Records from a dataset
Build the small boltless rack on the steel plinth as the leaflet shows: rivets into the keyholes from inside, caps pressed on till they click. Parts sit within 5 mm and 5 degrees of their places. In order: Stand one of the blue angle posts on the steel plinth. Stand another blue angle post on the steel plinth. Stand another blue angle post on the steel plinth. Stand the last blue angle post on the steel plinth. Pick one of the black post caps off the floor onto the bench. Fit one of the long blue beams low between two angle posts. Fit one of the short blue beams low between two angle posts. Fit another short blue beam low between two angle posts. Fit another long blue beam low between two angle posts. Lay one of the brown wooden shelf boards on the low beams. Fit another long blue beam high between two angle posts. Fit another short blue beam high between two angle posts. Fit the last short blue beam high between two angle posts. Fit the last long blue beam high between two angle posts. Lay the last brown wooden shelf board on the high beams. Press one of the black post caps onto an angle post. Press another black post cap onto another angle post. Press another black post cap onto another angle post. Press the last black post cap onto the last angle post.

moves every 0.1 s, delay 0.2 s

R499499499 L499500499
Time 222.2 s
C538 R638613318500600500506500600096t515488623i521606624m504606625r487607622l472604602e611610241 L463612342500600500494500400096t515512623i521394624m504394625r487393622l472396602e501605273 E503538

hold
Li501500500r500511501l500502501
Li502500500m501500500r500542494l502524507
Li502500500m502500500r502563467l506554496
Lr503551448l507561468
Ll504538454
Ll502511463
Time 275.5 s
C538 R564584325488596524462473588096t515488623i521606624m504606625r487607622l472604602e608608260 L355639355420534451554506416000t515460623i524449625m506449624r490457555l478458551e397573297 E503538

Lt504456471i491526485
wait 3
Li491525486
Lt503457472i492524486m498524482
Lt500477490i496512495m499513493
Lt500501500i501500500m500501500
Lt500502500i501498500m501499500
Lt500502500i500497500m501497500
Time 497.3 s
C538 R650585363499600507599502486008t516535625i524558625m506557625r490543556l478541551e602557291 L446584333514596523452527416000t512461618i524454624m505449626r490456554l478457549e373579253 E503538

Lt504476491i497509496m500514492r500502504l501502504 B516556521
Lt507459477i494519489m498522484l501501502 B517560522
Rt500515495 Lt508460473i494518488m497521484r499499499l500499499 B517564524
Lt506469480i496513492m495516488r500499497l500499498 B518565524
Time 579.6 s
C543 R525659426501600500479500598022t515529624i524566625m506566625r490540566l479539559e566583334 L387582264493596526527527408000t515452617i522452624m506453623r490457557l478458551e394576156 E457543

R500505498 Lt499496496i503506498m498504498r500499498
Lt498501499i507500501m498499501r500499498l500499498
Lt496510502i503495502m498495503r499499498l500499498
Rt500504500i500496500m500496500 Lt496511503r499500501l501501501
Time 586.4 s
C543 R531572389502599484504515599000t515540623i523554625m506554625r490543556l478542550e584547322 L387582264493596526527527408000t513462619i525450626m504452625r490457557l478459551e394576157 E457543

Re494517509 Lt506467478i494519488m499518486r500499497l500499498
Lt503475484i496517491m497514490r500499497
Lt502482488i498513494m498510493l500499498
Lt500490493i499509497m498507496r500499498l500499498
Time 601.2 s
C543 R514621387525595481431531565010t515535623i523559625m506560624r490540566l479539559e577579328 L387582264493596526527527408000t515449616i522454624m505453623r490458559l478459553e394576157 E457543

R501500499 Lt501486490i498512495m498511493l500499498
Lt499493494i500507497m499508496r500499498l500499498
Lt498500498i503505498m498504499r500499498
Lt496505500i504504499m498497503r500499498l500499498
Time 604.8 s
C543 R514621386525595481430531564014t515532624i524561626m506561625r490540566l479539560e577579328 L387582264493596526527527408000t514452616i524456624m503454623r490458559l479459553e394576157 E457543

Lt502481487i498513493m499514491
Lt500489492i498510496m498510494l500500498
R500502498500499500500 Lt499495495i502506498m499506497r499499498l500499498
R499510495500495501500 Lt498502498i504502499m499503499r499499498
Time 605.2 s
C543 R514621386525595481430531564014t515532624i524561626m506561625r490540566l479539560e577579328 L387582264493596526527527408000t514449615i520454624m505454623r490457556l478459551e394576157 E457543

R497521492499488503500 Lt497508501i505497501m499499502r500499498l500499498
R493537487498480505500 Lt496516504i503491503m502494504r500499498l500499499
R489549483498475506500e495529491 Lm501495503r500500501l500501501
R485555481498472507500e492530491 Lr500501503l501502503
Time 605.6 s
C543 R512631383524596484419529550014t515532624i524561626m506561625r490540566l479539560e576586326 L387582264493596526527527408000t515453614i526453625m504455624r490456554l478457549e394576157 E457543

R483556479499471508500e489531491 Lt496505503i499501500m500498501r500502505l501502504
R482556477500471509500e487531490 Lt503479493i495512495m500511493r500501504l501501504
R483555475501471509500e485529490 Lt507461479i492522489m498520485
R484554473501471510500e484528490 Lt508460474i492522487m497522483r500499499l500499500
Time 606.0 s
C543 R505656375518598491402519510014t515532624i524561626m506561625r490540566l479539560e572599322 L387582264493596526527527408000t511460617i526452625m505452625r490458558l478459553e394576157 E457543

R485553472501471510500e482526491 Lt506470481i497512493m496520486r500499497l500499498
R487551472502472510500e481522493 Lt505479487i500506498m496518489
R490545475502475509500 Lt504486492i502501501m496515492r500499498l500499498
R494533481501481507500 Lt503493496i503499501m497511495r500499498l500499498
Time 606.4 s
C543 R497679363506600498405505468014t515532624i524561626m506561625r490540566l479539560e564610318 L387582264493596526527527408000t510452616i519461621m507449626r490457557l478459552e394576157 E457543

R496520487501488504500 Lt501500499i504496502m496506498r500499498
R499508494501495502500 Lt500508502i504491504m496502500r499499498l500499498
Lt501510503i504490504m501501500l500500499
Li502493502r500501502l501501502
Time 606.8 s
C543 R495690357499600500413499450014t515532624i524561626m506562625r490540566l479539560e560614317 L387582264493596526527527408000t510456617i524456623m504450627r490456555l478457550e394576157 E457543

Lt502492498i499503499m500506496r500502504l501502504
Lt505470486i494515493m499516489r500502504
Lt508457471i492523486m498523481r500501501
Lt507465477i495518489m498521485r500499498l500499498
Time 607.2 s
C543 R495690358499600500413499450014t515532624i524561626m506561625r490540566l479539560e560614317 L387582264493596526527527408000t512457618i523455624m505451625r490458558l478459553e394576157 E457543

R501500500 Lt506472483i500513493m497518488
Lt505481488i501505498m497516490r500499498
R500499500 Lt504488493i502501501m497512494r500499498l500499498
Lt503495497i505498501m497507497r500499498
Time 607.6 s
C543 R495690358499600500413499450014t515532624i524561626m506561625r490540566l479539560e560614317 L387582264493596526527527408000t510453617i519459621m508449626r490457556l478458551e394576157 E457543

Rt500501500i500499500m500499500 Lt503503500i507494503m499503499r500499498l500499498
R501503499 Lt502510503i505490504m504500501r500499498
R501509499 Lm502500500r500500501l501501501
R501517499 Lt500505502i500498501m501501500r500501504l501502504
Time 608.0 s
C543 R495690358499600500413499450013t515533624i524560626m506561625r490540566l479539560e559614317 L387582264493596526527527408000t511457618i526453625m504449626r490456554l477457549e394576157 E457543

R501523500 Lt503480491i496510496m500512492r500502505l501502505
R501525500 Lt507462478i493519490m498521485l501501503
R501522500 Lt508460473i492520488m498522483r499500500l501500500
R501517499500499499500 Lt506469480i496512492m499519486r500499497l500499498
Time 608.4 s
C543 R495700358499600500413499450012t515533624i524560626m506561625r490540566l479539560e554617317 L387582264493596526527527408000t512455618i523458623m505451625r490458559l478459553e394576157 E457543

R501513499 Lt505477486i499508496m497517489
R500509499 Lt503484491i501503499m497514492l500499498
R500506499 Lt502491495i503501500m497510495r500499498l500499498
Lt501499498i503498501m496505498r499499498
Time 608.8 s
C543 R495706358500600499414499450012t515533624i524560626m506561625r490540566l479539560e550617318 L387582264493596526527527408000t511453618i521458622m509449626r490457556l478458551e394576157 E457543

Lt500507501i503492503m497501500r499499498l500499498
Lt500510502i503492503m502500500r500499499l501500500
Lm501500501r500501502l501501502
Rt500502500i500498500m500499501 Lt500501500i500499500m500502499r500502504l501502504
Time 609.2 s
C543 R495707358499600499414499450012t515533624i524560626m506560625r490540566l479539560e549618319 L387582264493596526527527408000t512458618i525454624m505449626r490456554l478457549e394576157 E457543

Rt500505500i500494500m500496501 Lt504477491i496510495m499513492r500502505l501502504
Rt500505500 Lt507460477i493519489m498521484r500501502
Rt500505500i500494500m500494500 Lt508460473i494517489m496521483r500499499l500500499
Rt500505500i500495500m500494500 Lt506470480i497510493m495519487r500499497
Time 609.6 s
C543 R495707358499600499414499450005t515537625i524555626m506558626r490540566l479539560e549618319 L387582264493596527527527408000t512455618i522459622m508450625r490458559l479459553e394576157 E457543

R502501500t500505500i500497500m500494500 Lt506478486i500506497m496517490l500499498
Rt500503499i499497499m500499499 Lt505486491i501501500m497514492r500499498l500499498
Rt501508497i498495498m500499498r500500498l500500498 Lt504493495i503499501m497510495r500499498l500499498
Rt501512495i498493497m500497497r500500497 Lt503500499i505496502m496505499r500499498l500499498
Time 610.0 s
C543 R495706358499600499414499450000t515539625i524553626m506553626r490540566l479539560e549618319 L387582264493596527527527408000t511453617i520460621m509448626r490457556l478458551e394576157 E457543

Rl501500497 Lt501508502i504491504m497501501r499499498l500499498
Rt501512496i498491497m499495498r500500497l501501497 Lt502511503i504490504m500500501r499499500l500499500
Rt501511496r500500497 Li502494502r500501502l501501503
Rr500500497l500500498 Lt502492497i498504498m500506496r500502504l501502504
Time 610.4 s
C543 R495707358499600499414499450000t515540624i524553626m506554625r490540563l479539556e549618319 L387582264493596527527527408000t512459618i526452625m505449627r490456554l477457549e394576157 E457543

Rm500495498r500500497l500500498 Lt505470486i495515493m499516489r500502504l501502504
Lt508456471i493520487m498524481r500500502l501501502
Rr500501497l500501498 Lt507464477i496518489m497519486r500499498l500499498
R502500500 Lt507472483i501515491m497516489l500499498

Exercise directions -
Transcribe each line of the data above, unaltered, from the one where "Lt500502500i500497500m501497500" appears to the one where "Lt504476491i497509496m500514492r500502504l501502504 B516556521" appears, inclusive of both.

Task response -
Lt500502500i500497500m501497500
Time 497.3 s
C538 R650585363499600507599502486008t516535625i524558625m506557625r490543556l478541551e602557291 L446584333514596523452527416000t512461618i524454624m505449626r490456554l478457549e373579253 E503538

Lt504476491i497509496m500514492r500502504l501502504 B516556521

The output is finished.